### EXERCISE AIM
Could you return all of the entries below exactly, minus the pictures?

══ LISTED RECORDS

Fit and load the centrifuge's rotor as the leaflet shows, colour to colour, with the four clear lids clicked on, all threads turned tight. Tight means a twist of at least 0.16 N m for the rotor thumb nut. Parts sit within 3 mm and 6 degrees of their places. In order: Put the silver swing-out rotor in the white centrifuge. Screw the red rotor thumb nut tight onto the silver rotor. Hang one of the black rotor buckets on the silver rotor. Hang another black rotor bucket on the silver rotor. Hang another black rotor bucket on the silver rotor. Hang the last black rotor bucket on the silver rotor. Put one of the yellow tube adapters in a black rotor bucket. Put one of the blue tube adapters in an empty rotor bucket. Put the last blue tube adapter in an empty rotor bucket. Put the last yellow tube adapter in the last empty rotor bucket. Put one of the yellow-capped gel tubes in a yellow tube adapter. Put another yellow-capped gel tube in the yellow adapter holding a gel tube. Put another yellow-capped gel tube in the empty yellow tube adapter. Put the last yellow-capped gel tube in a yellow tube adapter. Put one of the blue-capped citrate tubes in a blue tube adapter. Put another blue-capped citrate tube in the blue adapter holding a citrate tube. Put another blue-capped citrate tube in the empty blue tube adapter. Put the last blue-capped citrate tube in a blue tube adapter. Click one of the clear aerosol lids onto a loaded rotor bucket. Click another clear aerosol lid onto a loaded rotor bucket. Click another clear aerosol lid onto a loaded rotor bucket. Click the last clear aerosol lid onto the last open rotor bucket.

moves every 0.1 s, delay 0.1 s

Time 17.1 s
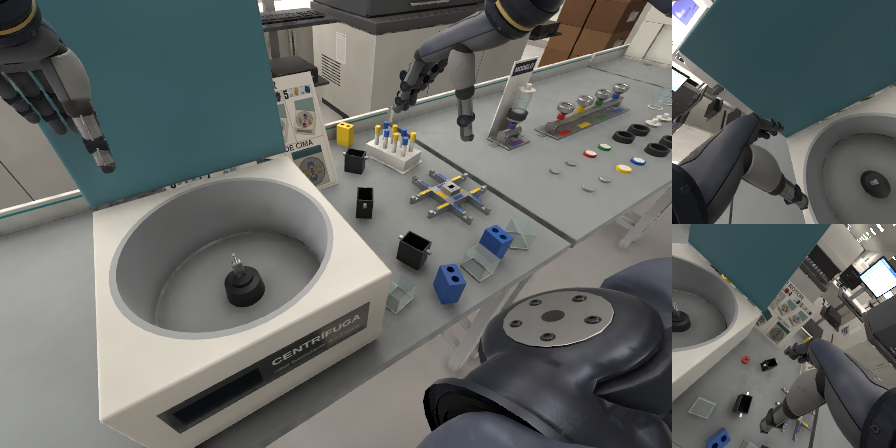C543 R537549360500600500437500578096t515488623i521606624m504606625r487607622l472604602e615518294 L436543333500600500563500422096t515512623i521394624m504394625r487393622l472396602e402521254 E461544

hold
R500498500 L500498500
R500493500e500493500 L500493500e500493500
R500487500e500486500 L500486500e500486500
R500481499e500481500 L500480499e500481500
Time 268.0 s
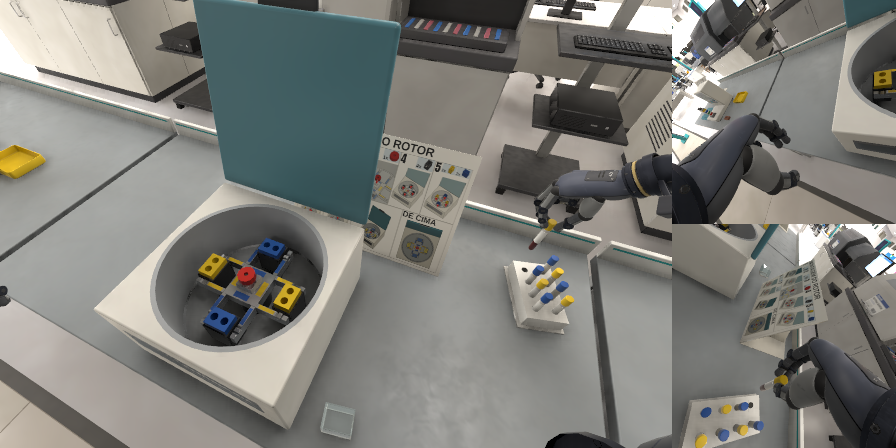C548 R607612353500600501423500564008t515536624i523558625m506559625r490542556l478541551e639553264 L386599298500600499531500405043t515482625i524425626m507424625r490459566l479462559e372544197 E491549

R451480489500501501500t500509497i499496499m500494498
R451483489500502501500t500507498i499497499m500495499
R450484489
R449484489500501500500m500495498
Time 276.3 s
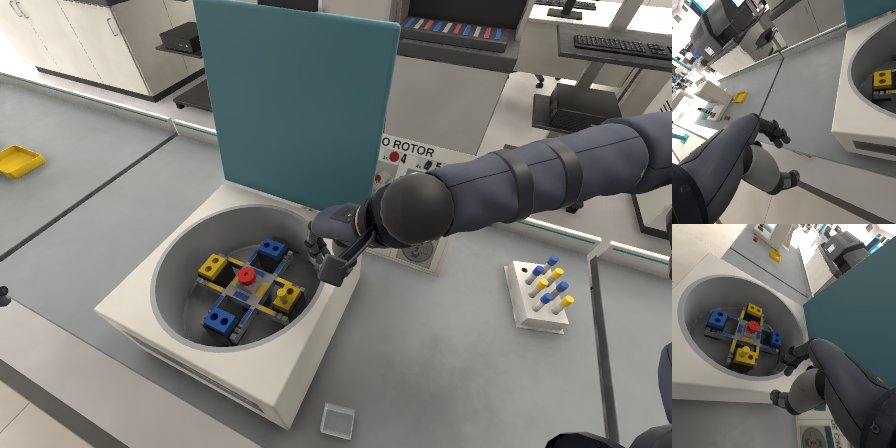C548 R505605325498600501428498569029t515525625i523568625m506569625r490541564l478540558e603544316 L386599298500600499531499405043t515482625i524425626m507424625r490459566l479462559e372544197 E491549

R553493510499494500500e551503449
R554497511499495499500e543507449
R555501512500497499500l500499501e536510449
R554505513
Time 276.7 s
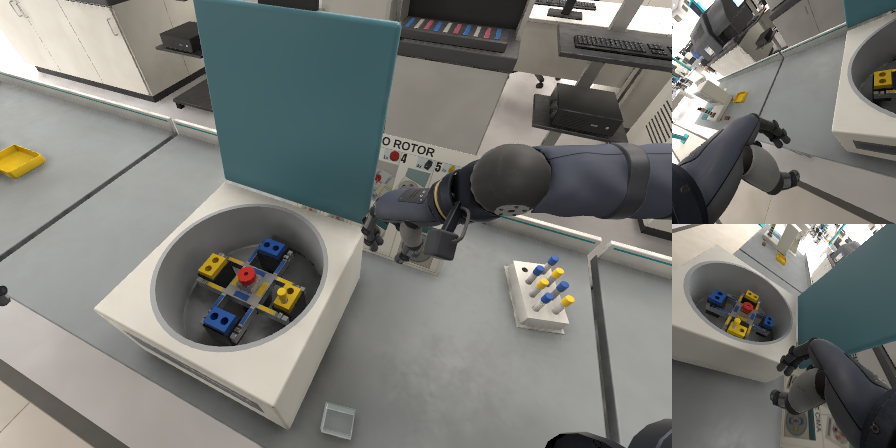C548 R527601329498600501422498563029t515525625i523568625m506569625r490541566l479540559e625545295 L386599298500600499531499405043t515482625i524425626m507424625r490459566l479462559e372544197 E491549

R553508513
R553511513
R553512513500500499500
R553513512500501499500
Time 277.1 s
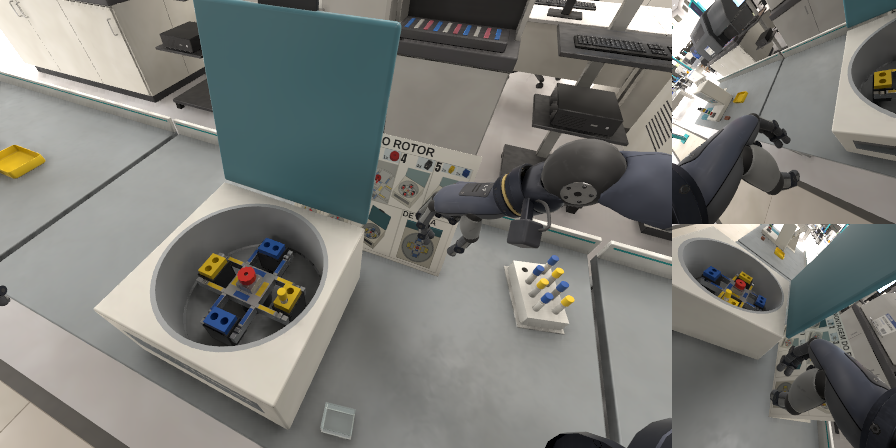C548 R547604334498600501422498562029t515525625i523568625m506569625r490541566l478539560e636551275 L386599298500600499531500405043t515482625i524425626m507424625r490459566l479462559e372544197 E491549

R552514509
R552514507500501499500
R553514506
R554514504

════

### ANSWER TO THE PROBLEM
Fit and load the centrifuge's rotor as the leaflet shows, colour to colour, with the four clear lids clicked on, all threads turned tight. Tight means a twist of at least 0.16 N m for the rotor thumb nut. Parts sit within 3 mm and 6 degrees of their places. In order: Put the silver swing-out rotor in the white centrifuge. Screw the red rotor thumb nut tight onto the silver rotor. Hang one of the black rotor buckets on the silver rotor. Hang another black rotor bucket on the silver rotor. Hang another black rotor bucket on the silver rotor. Hang the last black rotor bucket on the silver rotor. Put one of the yellow tube adapters in a black rotor bucket. Put one of the blue tube adapters in an empty rotor bucket. Put the last blue tube adapter in an empty rotor bucket. Put the last yellow tube adapter in the last empty rotor bucket. Put one of the yellow-capped gel tubes in a yellow tube adapter. Put another yellow-capped gel tube in the yellow adapter holding a gel tube. Put another yellow-capped gel tube in the empty yellow tube adapter. Put the last yellow-capped gel tube in a yellow tube adapter. Put one of the blue-capped citrate tubes in a blue tube adapter. Put another blue-capped citrate tube in the blue adapter holding a citrate tube. Put another blue-capped citrate tube in the empty blue tube adapter. Put the last blue-capped citrate tube in a blue tube adapter. Click one of the clear aerosol lids onto a loaded rotor bucket. Click another clear aerosol lid onto a loaded rotor bucket. Click another clear aerosol lid onto a loaded rotor bucket. Click the last clear aerosol lid onto the last open rotor bucket.

moves every 0.1 s, delay 0.1 s

Time 17.1 s
C543 R537549360500600500437500578096t515488623i521606624m504606625r487607622l472604602e615518294 L436543333500600500563500422096t515512623i521394624m504394625r487393622l472396602e402521254 E461544

hold
R500498500 L500498500
R500493500e500493500 L500493500e500493500
R500487500e500486500 L500486500e500486500
R500481499e500481500 L500480499e500481500
Time 268.0 s
C548 R607612353500600501423500564008t515536624i523558625m506559625r490542556l478541551e639553264 L386599298500600499531500405043t515482625i524425626m507424625r490459566l479462559e372544197 E491549

R451480489500501501500t500509497i499496499m500494498
R451483489500502501500t500507498i499497499m500495499
R450484489
R449484489500501500500m500495498
Time 276.3 s
C548 R505605325498600501428498569029t515525625i523568625m506569625r490541564l478540558e603544316 L386599298500600499531499405043t515482625i524425626m507424625r490459566l479462559e372544197 E491549

R553493510499494500500e551503449
R554497511499495499500e543507449
R555501512500497499500l500499501e536510449
R554505513
Time 276.7 s
C548 R527601329498600501422498563029t515525625i523568625m506569625r490541566l479540559e625545295 L386599298500600499531499405043t515482625i524425626m507424625r490459566l479462559e372544197 E491549

R553508513
R553511513
R553512513500500499500
R553513512500501499500
Time 277.1 s
C548 R547604334498600501422498562029t515525625i523568625m506569625r490541566l478539560e636551275 L386599298500600499531500405043t515482625i524425626m507424625r490459566l479462559e372544197 E491549

R552514509
R552514507500501499500
R553514506
R554514504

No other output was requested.